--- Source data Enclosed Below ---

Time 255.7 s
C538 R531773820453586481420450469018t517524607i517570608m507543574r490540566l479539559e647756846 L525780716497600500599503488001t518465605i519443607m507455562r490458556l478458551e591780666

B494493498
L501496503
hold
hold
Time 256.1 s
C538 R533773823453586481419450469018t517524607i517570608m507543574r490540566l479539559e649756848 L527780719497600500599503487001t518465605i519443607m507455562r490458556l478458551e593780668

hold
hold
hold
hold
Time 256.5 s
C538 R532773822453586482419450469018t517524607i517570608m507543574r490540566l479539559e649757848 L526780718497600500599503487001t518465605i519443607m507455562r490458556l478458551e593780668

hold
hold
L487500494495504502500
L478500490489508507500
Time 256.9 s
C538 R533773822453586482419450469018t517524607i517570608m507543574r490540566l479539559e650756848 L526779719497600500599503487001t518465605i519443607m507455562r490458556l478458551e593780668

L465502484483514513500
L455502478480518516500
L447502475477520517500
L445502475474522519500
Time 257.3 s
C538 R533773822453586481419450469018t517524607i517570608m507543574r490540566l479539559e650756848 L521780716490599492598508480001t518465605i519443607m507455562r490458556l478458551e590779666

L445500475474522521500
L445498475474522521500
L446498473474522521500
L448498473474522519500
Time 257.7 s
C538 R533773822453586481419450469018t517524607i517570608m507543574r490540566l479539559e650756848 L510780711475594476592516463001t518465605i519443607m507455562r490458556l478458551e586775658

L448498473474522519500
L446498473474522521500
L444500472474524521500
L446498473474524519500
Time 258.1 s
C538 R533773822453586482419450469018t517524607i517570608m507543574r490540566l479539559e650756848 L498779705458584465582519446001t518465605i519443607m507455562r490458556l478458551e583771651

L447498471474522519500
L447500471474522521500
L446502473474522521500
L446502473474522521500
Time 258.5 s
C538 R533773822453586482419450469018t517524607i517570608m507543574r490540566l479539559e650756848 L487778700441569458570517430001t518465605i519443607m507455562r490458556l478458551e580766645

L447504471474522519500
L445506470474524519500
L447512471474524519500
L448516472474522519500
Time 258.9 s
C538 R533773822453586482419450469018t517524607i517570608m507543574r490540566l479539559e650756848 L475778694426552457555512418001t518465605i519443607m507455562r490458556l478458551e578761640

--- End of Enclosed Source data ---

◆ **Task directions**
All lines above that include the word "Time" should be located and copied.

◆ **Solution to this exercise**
Time 255.7 s
Time 256.1 s
Time 256.5 s
Time 256.9 s
Time 257.3 s
Time 257.7 s
Time 258.1 s
Time 258.5 s
Time 258.9 s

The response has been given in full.